This sounds unpleasant, but unfortunately it’s very common. In my experience,
it’s the main way programmers learn about data races and other
concurrency-related bugs in the first place: the hard way. By noticing (or,
worse, having someone else notice!) that their code is misbehaving. The past
several decades have been a story of one layer after another being used from
threads without being designed for it, getting bitten by the bugs, making the
repairs, and repeating – starting from the fundamental libc
and friends and
working up.
The awful thing about nonconsensual concurrency – other than the part where it removes your agency as programmer, of course – is that it tends to be fixed in a hurry, after the fact. If you’ve got an existing chunk of code that worked fine before those darned threads showed up, you’re not likely to sit down and redesign all your data structures and algorithms from scratch to use fancy lock-free high-concurrency alternatives. No, if you’re anything like most programmers (myself included) you’re more likely to just slap some locks on things and hope it starts working again.

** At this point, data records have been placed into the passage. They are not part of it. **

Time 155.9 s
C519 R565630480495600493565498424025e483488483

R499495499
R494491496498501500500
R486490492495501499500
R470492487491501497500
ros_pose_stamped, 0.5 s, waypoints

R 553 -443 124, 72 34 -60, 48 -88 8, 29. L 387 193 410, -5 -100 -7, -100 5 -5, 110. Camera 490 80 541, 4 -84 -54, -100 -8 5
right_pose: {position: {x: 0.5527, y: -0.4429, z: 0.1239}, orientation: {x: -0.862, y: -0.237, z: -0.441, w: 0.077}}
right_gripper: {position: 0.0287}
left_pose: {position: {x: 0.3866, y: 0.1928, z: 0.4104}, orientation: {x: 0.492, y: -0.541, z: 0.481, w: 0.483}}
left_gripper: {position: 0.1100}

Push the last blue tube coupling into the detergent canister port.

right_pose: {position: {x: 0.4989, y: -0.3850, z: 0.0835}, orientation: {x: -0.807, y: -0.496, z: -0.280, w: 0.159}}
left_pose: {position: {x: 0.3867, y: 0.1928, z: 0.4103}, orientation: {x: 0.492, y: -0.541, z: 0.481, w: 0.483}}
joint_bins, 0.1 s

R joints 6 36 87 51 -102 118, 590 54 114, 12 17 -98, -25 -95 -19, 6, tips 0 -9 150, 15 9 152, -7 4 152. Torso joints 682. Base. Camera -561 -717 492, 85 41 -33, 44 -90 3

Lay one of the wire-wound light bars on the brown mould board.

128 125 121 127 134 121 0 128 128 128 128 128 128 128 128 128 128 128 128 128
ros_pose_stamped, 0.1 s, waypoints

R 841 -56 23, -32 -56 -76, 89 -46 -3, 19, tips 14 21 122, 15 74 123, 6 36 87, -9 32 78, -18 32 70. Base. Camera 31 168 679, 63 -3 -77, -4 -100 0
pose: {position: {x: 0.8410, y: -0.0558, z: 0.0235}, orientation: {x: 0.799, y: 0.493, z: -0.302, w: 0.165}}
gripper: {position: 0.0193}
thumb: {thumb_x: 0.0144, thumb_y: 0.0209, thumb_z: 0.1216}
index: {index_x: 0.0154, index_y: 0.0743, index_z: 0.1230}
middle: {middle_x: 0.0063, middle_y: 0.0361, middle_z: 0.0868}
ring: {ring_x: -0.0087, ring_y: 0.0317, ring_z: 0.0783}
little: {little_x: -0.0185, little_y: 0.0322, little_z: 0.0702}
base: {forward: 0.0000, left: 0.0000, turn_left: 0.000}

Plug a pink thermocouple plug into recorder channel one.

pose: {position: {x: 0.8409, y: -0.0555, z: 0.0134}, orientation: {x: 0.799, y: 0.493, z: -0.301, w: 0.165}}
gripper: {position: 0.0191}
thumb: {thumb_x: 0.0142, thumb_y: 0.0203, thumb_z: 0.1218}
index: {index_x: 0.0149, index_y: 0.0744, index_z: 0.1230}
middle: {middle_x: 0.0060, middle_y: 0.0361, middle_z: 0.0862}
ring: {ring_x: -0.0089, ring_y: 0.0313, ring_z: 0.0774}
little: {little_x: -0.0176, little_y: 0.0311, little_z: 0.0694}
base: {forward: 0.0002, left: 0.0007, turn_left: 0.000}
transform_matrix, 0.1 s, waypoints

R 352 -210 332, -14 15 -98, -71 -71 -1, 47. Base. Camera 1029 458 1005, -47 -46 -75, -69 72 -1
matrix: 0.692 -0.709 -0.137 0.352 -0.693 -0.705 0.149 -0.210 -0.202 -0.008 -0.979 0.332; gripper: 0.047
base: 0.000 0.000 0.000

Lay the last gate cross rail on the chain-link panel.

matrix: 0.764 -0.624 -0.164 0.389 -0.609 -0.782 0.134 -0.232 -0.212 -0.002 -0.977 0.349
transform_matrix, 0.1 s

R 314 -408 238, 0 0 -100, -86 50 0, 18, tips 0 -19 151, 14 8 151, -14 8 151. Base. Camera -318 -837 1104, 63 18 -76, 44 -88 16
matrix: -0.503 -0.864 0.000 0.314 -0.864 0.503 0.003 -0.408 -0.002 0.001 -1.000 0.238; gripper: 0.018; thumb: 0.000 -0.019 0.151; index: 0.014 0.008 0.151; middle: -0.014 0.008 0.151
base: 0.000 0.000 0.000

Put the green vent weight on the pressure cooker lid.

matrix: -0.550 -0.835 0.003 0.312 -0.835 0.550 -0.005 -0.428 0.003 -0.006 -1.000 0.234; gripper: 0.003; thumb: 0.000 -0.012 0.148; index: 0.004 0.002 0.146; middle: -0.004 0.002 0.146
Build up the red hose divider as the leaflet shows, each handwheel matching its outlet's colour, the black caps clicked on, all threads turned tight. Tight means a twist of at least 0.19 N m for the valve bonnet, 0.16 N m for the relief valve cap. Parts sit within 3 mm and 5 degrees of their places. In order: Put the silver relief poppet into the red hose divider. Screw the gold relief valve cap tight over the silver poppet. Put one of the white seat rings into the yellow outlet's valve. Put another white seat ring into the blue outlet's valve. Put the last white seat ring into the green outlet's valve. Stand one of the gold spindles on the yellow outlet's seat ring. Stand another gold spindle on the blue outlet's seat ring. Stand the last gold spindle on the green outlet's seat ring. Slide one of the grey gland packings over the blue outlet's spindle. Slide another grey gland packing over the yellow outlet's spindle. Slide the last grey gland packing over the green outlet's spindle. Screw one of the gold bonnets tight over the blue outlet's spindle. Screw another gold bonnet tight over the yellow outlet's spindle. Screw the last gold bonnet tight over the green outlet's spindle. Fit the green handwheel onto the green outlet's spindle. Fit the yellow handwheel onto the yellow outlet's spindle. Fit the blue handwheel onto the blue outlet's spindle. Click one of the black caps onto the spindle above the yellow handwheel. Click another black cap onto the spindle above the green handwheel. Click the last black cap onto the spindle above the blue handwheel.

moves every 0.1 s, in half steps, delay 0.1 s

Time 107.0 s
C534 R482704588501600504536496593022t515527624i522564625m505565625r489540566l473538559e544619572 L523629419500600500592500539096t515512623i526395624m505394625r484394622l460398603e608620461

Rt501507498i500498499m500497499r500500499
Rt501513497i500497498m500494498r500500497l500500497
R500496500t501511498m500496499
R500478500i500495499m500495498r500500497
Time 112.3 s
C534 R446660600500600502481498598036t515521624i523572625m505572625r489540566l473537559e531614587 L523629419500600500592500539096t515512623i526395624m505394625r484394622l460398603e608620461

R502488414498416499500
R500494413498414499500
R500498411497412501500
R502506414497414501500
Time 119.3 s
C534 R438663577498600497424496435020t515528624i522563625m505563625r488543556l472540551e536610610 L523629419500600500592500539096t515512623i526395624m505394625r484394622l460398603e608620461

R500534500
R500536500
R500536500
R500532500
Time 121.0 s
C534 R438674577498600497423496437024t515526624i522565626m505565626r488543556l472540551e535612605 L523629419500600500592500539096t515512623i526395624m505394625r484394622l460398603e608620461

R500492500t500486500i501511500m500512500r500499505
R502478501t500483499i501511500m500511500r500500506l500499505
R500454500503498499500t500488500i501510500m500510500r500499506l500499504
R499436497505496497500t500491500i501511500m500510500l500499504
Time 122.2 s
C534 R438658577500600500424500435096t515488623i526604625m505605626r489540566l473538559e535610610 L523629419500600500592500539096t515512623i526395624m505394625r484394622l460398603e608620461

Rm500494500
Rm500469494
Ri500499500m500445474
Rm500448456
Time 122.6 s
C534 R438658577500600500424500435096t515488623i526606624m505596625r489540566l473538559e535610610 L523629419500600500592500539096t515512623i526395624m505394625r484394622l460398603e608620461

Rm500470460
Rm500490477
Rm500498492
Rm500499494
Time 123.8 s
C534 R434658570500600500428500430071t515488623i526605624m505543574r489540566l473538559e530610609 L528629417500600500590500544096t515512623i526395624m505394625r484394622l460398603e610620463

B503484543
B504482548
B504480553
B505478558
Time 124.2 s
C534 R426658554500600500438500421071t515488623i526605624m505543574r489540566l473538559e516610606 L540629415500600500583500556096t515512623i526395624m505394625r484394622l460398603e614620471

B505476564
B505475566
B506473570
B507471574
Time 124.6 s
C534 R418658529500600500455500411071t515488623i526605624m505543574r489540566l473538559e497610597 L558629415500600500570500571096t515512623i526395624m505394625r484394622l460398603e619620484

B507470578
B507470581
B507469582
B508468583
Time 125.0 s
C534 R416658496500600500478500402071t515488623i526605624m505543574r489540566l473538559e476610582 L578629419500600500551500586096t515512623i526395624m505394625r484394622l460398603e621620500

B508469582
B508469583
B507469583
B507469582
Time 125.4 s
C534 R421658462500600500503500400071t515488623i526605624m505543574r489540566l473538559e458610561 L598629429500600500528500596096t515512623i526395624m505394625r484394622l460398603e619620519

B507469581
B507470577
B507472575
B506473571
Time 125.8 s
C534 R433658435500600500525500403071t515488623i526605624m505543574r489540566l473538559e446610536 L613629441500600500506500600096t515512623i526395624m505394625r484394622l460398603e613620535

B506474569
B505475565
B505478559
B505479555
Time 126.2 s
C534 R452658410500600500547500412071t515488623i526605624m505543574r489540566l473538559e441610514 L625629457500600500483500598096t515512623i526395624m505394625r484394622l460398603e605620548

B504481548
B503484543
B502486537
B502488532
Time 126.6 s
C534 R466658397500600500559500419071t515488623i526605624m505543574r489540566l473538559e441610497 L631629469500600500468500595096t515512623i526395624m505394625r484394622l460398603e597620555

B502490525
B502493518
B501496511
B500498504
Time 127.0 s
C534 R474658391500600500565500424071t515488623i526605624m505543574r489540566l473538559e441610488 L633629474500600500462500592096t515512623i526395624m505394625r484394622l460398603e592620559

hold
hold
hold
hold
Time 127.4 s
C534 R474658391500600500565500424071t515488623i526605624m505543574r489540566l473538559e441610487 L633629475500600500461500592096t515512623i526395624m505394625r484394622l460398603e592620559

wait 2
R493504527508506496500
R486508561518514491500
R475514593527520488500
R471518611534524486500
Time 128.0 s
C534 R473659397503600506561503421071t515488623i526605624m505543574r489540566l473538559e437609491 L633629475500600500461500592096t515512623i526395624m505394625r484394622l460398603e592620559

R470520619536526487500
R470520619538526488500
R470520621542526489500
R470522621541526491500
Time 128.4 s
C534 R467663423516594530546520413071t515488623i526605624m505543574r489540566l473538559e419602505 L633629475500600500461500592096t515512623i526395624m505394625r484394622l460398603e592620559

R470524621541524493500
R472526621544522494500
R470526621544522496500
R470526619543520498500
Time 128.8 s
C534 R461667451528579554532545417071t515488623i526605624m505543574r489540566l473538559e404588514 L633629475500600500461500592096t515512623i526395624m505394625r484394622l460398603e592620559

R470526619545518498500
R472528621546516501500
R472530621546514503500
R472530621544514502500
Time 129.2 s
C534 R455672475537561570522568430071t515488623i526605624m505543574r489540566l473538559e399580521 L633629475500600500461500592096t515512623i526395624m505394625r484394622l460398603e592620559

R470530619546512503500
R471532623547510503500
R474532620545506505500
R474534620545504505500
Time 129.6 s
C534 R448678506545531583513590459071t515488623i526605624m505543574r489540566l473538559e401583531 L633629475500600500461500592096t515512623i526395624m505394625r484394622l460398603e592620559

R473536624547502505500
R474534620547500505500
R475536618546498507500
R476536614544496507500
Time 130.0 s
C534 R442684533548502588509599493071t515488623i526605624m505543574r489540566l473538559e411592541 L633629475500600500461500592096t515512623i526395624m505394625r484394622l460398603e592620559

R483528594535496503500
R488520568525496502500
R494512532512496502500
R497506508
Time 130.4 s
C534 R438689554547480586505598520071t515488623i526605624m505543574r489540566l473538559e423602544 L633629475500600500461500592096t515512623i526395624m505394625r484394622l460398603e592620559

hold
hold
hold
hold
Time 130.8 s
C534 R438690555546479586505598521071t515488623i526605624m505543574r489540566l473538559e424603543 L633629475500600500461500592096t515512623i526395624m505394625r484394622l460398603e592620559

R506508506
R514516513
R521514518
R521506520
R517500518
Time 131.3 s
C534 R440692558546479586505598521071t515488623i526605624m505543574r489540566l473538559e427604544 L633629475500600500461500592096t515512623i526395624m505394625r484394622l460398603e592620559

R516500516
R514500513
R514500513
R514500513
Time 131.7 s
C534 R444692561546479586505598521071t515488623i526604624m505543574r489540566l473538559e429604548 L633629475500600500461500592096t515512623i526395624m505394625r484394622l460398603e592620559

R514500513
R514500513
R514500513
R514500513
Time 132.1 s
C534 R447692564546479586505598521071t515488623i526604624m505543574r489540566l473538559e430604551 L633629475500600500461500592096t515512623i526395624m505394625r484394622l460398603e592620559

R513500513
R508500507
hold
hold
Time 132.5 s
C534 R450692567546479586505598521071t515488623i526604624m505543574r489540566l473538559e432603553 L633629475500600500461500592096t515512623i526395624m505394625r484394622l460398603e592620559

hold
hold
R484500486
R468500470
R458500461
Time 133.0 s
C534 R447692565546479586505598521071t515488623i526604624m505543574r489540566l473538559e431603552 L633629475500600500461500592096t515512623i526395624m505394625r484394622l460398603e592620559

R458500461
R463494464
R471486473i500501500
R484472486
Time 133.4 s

And in a lot of ways, this is a reasonable response! We’ve all got deadlines and other stuff to do, and it’s not like we invited that bozo over there to start using threads in our code. We know “slap a big lock on it” will work because it’s been done a gazillion times.
Right?
When locks attack!
As attractive as “hit it with a lock” may be, there are some issues.
-
Scope. It’s very important to make sure that all fields being guarded by a lock are only accessed with the lock held. If any accesses happen without coordinating through the lock, then you haven’t fixed the bug, only made it harder to find1. This mistake is very easy to make when retrofitting locks onto library code, like when defending against nonconsensual concurrency.
-
Granularity. Locking and unlocking are not free. For best performance using locks, it’s important that the code do as much work as possible with the lock held, rather than repeatedly locking and unlocking it. This also means that nesting components that each have their own lock won’t be great either, since you’ll have to lock a series of locks on the way in, and then unlock them all on the way out.
-
Liveness. While a lock is locked, no other thread can get to the chunks of code/data it protects – that’s what it’s for. However, this can also bottleneck a program. Imagine that we protect all accounts at the bank with a single lock. Now, no matter how many CPUs you put in your fancy bank computer, you’re only ever going to be processing one account operation at a time, leaving most of those CPUs idle! (Does it sound like this is in direct conflict with the Granularity point above? That’s because it is!)
-
Built-in overhead. Because locks are not free, your code is going to take some performance hit for using them. If your users are not using your code from multiple threads, this is simply a waste.
In Rust, locks (like Mutex
or, in some cases, RefCell
)
contain the data they protect, which ensures that all accesses happen
through the lock. This is important enough that I wrote a separate article on
it.. I’ll return to the topic below.
Those points hold across basically all mainstream programming languages, but there’s another one that is more subtle: assuming a concurrency scheme.
-
Mutexes (a common option for the type of lock used here) tend to require operating system support. Using an OS-specific version like
pthread_mutex
will prevent your code from running on other operating systems. And using any flavor will restrict your code to running on an operating system that provides mutexes – meaning that your code likely can’t be used in embedded contexts or inside the implementation of an OS kernel. (For our bank account example, that may be less of a concern, unless you’re writing some kind of BankOS I guess.) -
It is entirely possible to have concurrency without threads. You might have noticed that I’m using both of those terms in this article; threads are the most common form of concurrency that programmers encounter these days, but there are other options. Basically all languages except C(++) have an
async
mode that transforms code into state machines that can be interleaved on a single thread of execution. Inasync
mode, you generally need to be using a different kind of lock to keep from blocking execution of otherasync
routines on the same thread. If a lock is unavailable, you want to switch to a differentasync
routine, not stop and wait! -
Finally, while rare nowadays, it’s possible that your user doesn’t have threads, or the equipment that comes along with threads, like mutexes. This is most common in bare-metal embedded contexts, but is also true when developing on Hubris, where each task is isolated and deliberately single-threaded. If you use a mutex in your code, you’ve prevented your code from being used in these contexts.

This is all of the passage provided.